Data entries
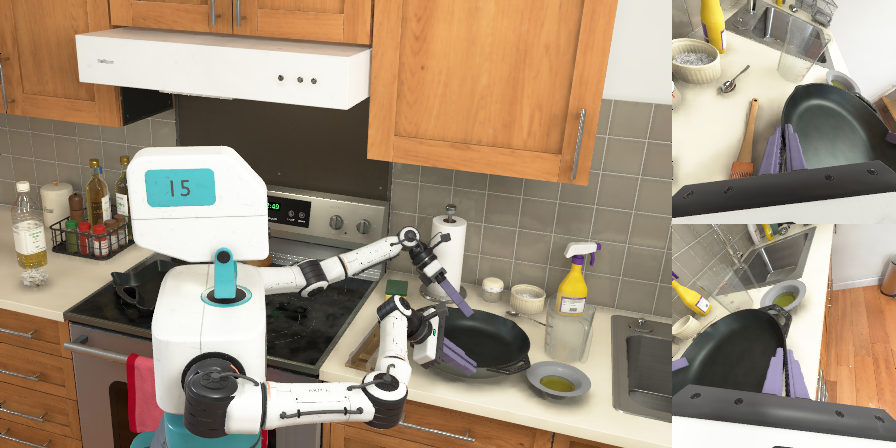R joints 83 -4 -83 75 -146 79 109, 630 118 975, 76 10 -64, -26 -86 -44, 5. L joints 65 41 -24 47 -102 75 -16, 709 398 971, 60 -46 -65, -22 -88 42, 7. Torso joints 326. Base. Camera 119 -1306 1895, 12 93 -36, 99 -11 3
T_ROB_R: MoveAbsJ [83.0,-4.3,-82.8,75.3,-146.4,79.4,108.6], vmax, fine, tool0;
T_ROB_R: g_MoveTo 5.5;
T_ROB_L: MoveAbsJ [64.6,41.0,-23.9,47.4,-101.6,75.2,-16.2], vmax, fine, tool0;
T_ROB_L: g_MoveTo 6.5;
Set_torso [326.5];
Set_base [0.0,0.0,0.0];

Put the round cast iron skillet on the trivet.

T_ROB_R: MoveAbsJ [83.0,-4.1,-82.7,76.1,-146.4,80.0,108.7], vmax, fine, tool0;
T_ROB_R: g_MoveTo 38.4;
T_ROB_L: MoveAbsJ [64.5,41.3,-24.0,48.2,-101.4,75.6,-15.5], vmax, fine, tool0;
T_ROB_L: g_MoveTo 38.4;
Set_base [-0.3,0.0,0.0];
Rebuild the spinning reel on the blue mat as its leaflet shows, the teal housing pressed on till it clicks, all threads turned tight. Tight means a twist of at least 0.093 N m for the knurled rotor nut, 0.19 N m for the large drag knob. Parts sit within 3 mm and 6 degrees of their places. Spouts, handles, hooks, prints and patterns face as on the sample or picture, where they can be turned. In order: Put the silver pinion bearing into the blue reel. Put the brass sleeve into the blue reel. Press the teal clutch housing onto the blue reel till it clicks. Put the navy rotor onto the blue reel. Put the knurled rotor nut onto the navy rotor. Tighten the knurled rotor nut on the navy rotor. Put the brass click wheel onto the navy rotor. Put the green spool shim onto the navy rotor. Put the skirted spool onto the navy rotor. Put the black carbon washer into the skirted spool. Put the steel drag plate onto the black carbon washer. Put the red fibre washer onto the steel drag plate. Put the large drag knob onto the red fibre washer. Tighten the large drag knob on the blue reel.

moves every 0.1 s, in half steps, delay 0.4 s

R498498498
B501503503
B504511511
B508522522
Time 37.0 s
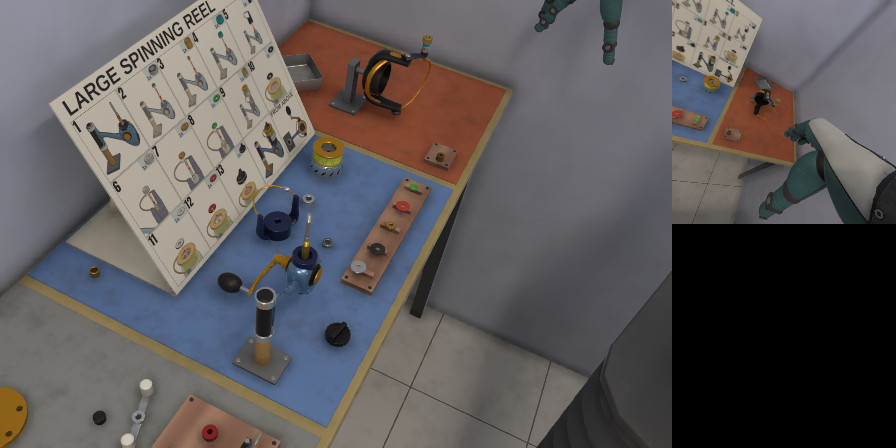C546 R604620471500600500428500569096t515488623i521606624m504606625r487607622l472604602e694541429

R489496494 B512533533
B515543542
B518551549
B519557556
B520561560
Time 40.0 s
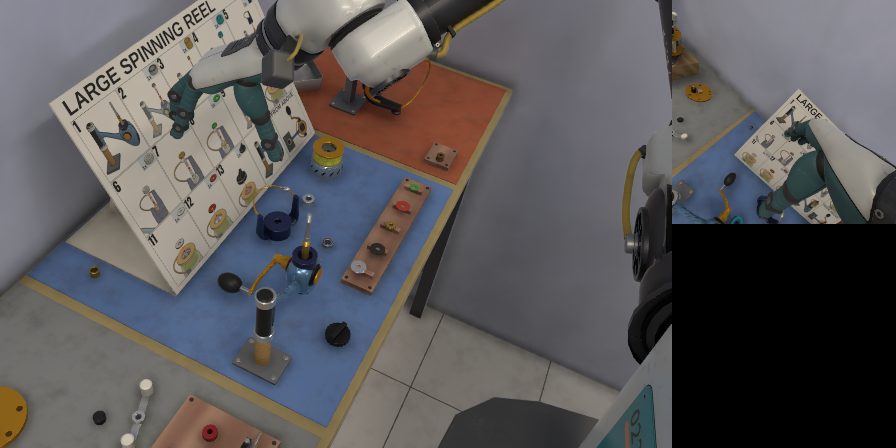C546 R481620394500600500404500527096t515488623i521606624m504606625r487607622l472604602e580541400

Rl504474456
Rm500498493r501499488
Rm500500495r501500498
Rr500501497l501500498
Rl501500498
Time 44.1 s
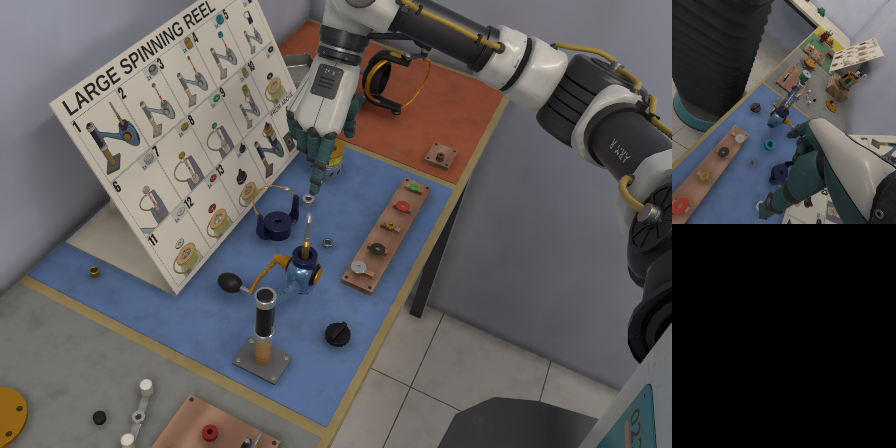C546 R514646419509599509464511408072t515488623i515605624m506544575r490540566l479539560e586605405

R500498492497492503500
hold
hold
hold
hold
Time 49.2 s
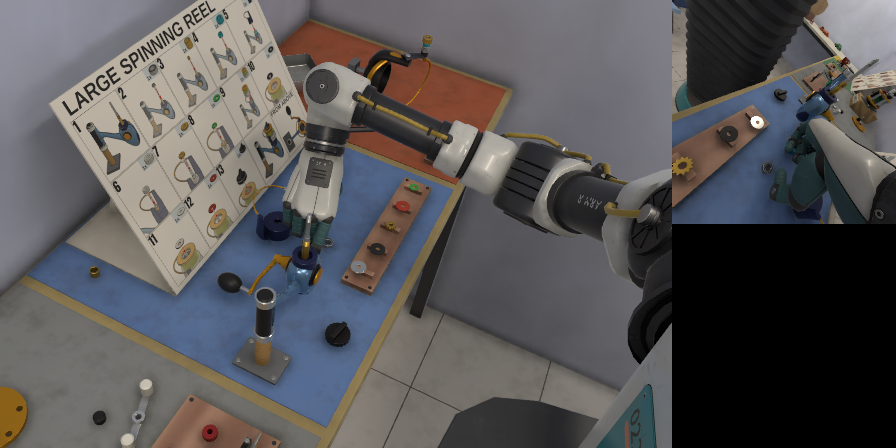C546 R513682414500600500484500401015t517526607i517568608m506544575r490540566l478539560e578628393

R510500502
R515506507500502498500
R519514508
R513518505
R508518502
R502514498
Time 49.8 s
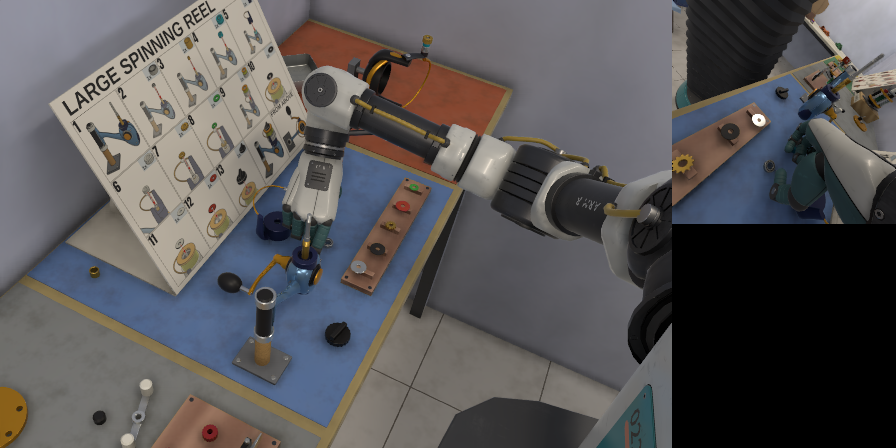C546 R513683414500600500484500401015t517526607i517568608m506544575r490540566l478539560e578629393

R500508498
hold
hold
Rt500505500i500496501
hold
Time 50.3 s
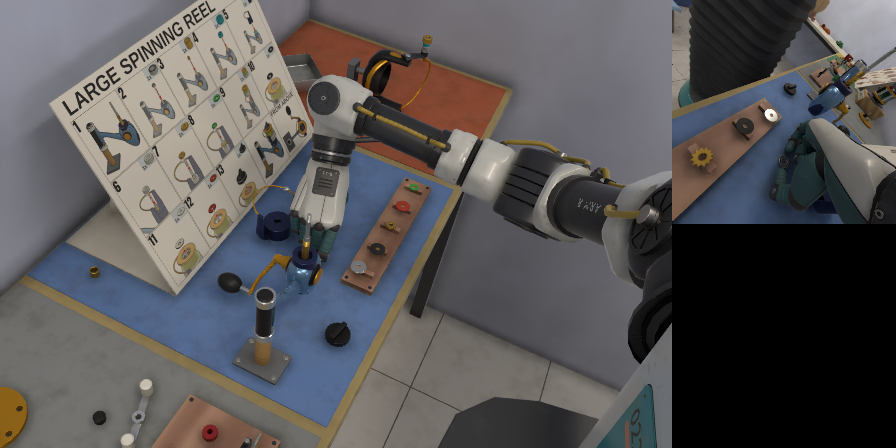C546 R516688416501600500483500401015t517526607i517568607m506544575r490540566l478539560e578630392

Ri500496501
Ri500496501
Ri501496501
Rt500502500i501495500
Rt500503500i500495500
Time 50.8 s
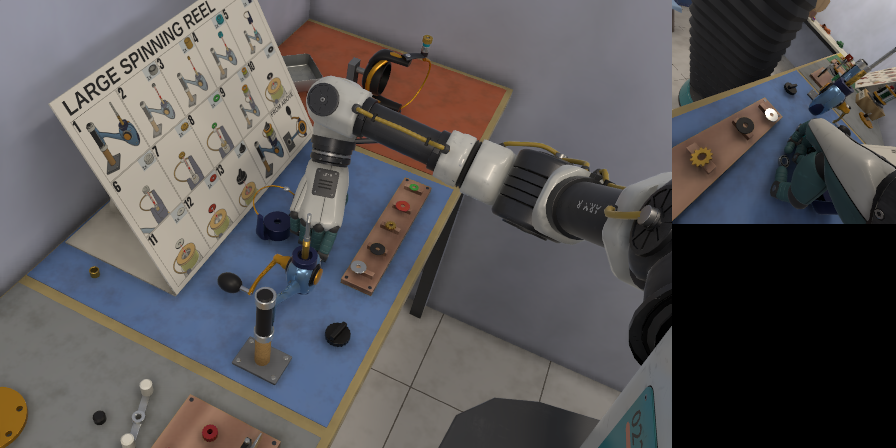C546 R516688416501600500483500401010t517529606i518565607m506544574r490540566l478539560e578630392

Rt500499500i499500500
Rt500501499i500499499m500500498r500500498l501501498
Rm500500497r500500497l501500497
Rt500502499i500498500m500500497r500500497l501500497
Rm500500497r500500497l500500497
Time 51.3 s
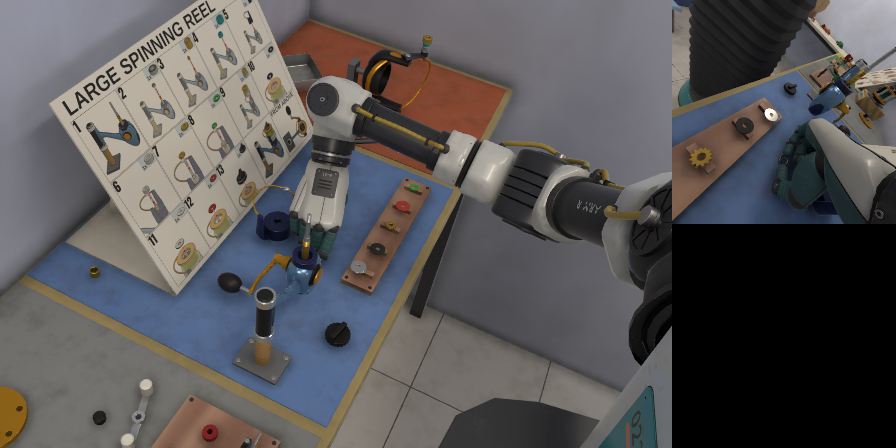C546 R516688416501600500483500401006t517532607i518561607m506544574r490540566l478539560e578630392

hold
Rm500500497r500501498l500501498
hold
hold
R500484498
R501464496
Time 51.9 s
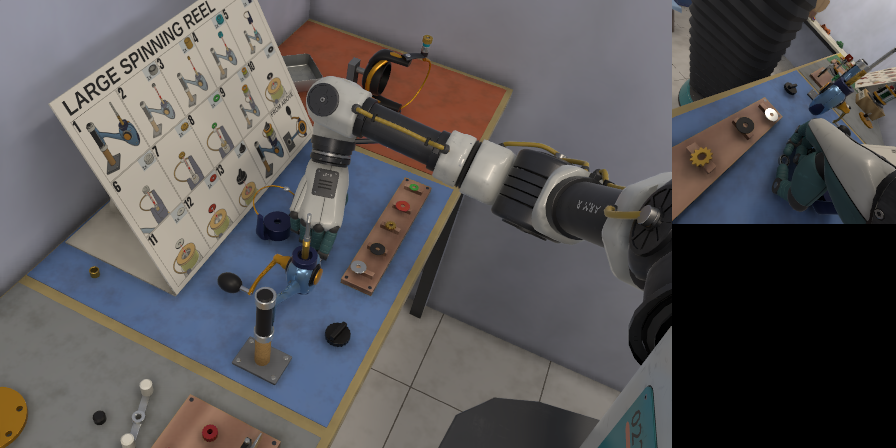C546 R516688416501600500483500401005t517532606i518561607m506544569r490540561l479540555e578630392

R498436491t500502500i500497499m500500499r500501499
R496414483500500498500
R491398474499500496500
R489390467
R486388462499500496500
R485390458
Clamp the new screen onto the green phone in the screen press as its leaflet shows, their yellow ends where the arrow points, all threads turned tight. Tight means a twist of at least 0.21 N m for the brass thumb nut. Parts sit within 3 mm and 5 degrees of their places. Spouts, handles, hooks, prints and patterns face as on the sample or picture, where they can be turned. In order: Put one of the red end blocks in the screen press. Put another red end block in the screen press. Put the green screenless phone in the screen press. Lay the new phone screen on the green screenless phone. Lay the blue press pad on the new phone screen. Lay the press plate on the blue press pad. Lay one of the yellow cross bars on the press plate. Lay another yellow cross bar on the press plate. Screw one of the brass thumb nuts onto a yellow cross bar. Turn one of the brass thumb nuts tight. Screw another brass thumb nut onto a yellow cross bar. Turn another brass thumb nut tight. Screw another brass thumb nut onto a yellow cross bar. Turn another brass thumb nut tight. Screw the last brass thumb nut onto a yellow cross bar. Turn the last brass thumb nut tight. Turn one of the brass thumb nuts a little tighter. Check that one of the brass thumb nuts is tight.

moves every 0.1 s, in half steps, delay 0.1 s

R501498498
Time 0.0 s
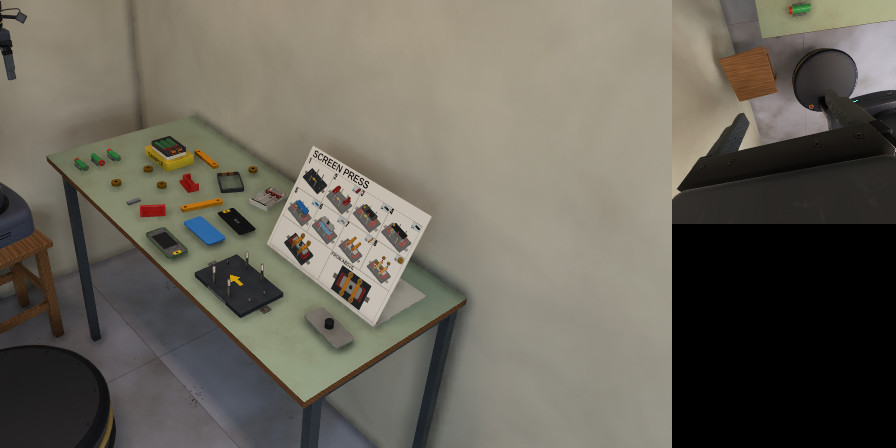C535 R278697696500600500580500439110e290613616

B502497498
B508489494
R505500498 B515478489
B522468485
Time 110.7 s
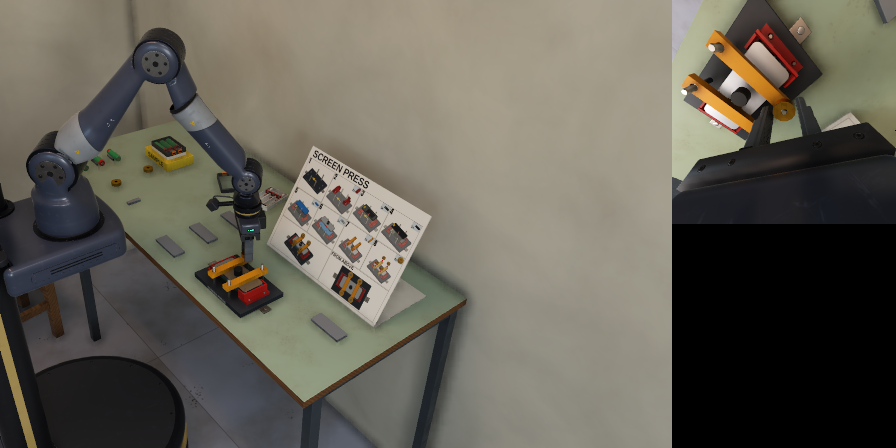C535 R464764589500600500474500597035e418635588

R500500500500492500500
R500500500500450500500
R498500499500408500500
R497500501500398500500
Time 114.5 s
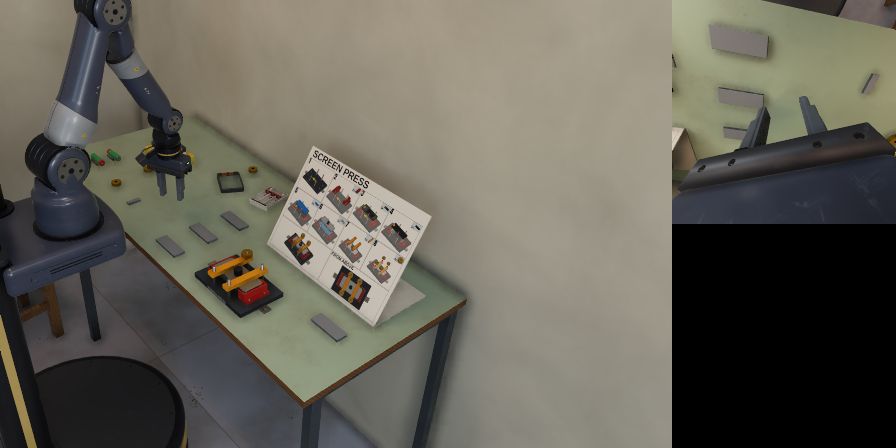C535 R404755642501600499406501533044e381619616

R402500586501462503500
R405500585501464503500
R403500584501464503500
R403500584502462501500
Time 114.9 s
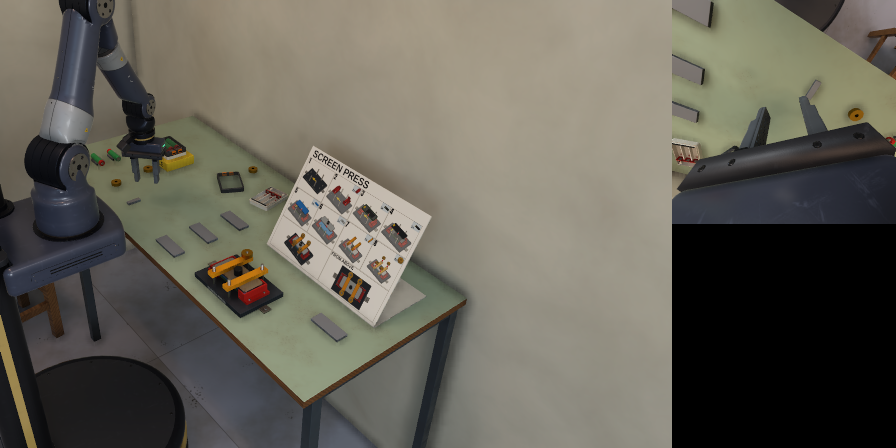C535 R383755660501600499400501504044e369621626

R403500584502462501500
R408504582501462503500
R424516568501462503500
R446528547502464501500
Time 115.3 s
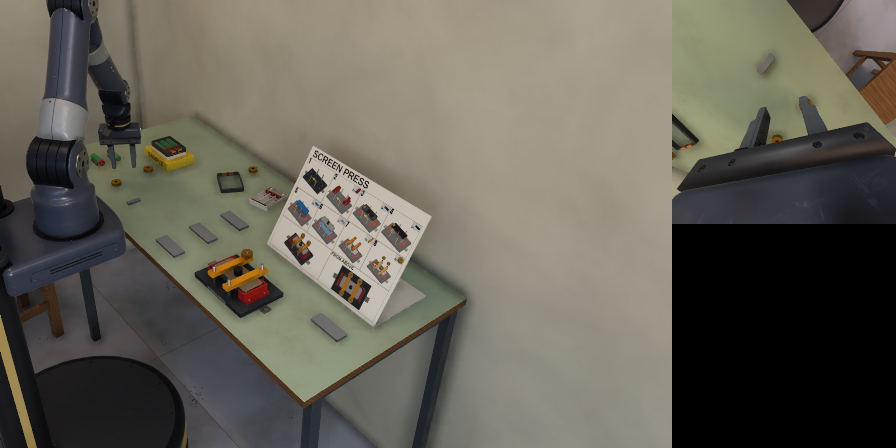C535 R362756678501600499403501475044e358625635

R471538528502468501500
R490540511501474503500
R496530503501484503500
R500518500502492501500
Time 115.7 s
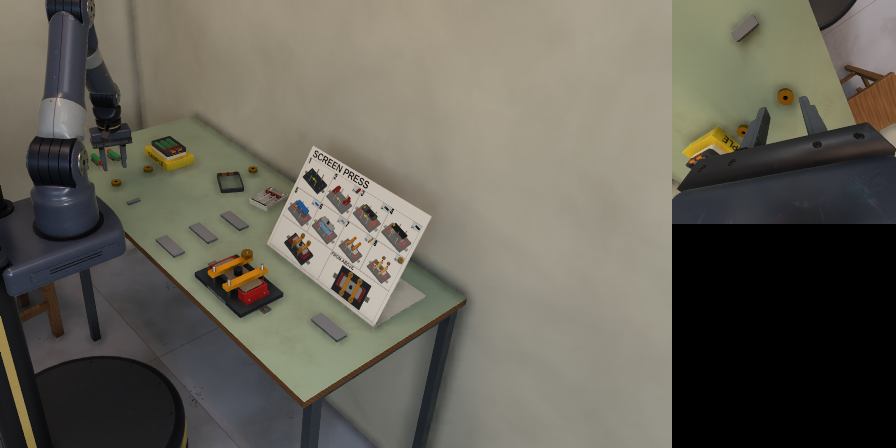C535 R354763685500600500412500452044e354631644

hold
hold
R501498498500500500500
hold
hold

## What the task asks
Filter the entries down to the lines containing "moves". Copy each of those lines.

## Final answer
moves every 0.1 s, in half steps, delay 0.4 s
moves every 0.1 s, in half steps, delay 0.1 s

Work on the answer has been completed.